Sur la scène de l'Olympia, nue sous sa peau d'âne, le corps couvert de sang, Corinne Masiero a frappé un grand coup, bousculant la cérémonie très plan-plan des César 2021. Une action forte pour dénoncer la situation précaire des intermittent·e·s du spectacle, dont le secteur est paralysé depuis de longs mois à cause de la crise sanitaire. Mais les réactionnaires ont préféré faire la sourde oreille, concentrant leurs attaques sexistes sur cette messagère révoltée.
Ainsi, dix parlementaire LR, sous l'impulsion du député Julien Aubert, ont interpelé le Procureur de la République de Paris, ce mardi 16 mars, pour "exhibition sexuelle". Une initiative jugée grotesque par l'actrice.

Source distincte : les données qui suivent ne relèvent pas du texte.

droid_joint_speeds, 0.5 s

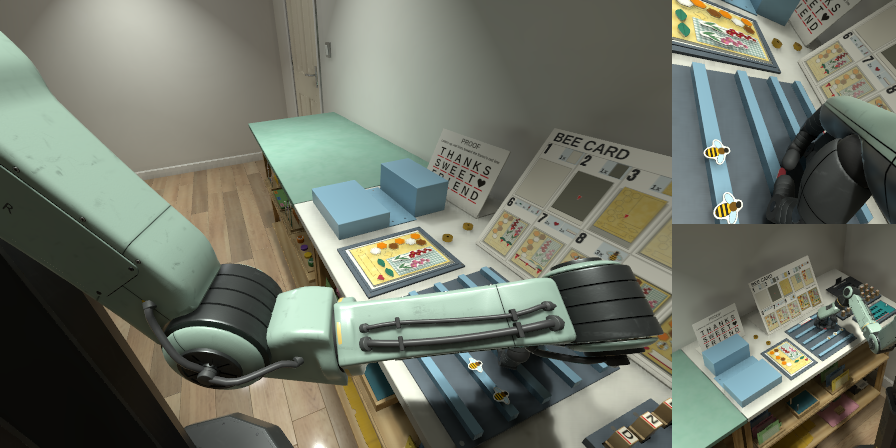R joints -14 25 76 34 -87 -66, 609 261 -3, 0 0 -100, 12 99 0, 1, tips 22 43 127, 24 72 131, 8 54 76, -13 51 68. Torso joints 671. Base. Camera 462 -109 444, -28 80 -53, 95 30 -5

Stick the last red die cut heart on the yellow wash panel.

Présente aujourd'hui aux côtés des occupants du théâtre Sébastopol de Lille ("des gens qui sont en train de crever la dalle"), Corinne Masiero a répliqué dans l'émission de Mediapart, A l'air libre.

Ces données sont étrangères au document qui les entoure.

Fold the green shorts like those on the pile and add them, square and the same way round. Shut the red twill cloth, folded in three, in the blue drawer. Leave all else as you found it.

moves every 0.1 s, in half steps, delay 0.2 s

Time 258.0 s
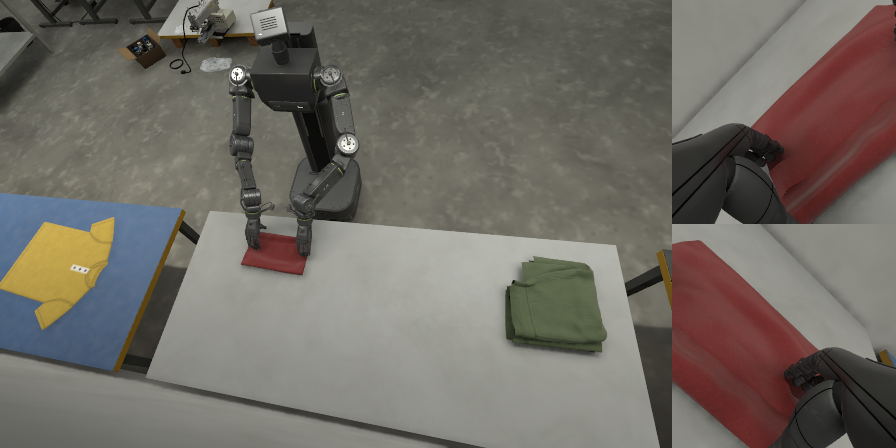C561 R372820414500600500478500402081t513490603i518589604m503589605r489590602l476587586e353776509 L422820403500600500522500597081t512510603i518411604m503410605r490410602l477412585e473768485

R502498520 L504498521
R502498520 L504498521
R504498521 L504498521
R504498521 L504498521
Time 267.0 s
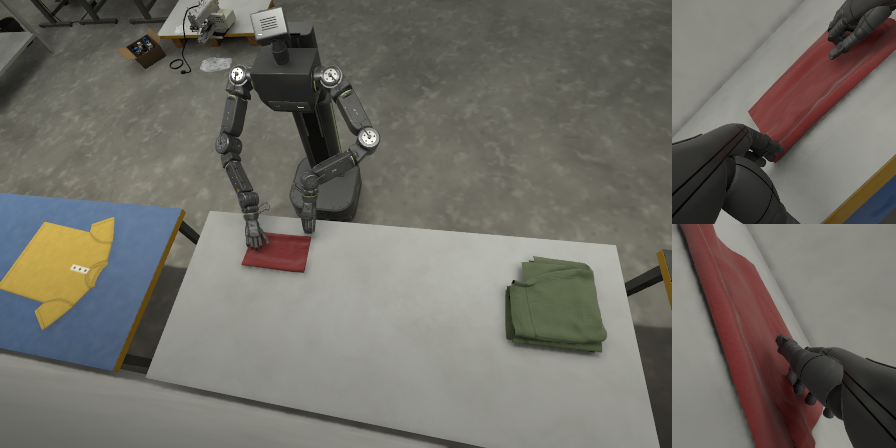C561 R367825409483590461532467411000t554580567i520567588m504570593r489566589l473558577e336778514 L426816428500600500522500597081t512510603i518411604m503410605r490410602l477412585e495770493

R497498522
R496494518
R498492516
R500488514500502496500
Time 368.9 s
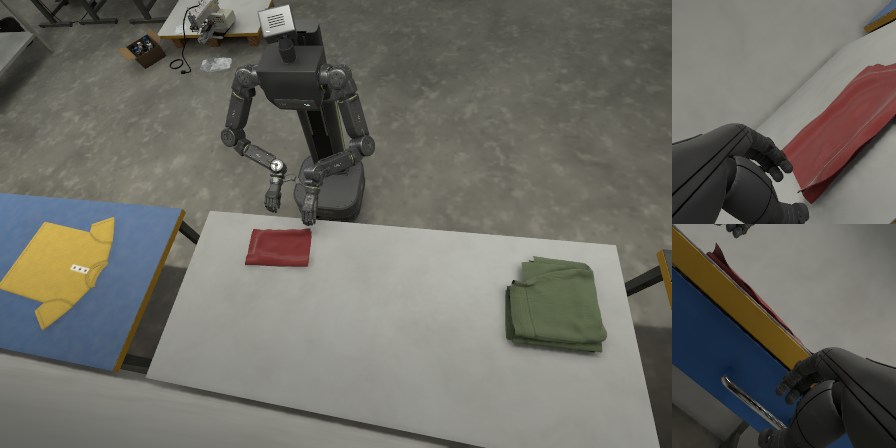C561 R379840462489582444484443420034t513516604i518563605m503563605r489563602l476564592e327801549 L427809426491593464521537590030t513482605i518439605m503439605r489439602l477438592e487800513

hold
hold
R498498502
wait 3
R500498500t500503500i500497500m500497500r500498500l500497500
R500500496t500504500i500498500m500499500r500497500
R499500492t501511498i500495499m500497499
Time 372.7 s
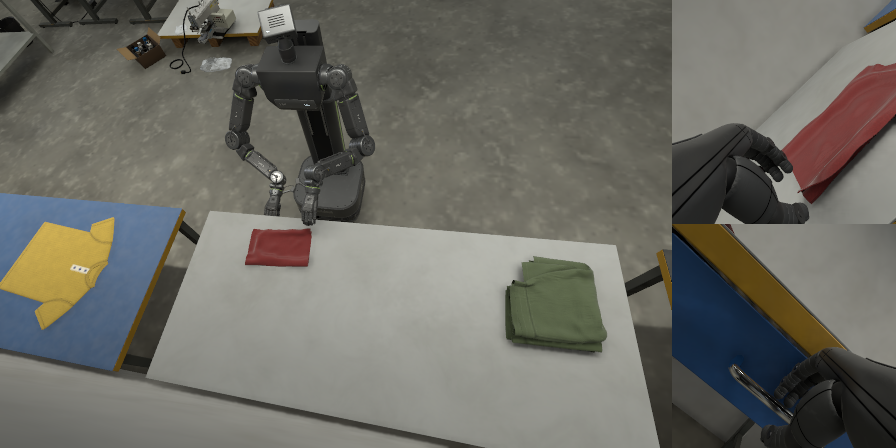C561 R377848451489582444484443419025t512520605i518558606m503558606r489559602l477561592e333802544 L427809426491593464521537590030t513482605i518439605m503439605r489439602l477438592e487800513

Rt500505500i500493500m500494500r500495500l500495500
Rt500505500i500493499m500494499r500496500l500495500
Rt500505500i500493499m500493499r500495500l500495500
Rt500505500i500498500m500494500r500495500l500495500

"Qu'une meuf de mon âge se foute à oilpé, sans être rafistolée, avec les miches qui tombent et puis la cellulite et le ventre comme ça et les seins qui font comme ça, pas épilée, rien du tout... Ils se disent : 'oh mon dieu !". Ca révèle beaucoup de choses, non ? On est bien dans une société patriarcale et sexiste."
Alors que son happening visait à montrer que le monde de la Culture était "à poil", l'interprète de la Capitaine Marleau regrette que "ce dont on parle le plus, c'est de mes vieilles fesses en ruines et de mes nichons qui tombent". Mais une partie de son objectif semble atteint : "Ce qui est génial, c'est qu'on en parle (...). Si je ne l'avais pas fait, on ne pourrait pas parler de la précarité des gens qui sont de la culture, des gens de l'éducation, de la santé et des élèves."

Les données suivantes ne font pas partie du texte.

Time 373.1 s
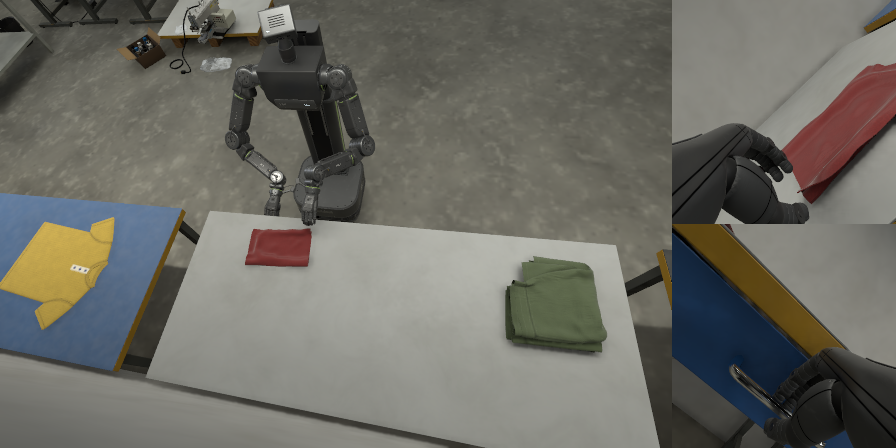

Son intervention politique a d'ailleurs été saluée par des "messages du Brésil, de Corée du Sud, des Etats-Unis, d'Inde" et par un "tsunami de 'merci', de 'Je t'aime', de 'merci de prendre la parole pour nous'", souligne-t-elle, ajoutant que "beaucoup de nanas d'un certain âge qui m'ont dit : 'Merci de montrer votre corps'. Parce que voilà, on a le droit d'exister aussi". Une façon de rappeler l'invisibilisation des femmes de plus de 50 ans dans une société pétrie de jeunisme.
Revenant sur la sortie fracassante d'Adèle Haenel lors des César 2020 ("Je n'ai pas sa classe"), Corinne Masiero balance : "Moi, ma force, c'est d'être moche, populaire et vulgaire. 'Vulgaire', c'est ce qui vient du peuple. Et donc si ça gêne des gens, posez-vous la question : 'Pourquoi ça vous gêne messieurs-dames ?'"
Des uppercuts bien sentis contre une classe politique et des sexistes qui crient au scandale face à un corps de femme dénudée plutôt que de s'indigner du problème de la paupérisation galopante.
Non, Corinne Masiero n'est pas "moche". Elle est grande et belle. Et sa colère est puissante.